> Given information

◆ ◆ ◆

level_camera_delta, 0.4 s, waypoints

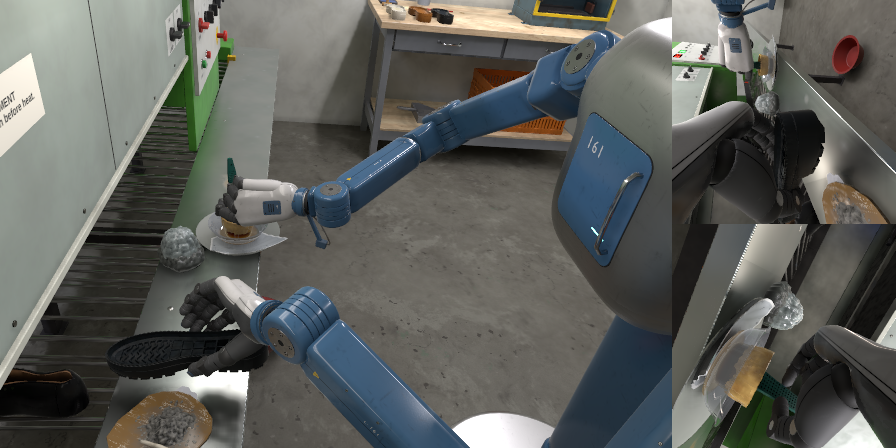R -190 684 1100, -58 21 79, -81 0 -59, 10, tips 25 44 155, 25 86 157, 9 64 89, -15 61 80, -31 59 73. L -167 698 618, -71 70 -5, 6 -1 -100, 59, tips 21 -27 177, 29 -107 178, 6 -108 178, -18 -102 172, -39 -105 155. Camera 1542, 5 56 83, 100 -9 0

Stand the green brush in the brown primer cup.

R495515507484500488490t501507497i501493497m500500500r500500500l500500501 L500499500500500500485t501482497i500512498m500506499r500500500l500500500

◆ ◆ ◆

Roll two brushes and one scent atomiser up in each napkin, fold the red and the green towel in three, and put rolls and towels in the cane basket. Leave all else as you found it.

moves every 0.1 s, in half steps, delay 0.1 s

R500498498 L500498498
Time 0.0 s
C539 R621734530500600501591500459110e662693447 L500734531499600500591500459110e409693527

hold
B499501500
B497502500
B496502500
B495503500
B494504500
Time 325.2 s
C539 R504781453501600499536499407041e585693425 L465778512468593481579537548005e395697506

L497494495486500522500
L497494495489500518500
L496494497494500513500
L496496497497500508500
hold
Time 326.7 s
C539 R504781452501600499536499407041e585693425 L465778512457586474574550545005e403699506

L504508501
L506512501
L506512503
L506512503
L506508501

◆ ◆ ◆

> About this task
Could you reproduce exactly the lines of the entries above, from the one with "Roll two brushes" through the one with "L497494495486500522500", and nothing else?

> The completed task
Roll two brushes and one scent atomiser up in each napkin, fold the red and the green towel in three, and put rolls and towels in the cane basket. Leave all else as you found it.

moves every 0.1 s, in half steps, delay 0.1 s

R500498498 L500498498
Time 0.0 s
C539 R621734530500600501591500459110e662693447 L500734531499600500591500459110e409693527

hold
B499501500
B497502500
B496502500
B495503500
B494504500
Time 325.2 s
C539 R504781453501600499536499407041e585693425 L465778512468593481579537548005e395697506

L497494495486500522500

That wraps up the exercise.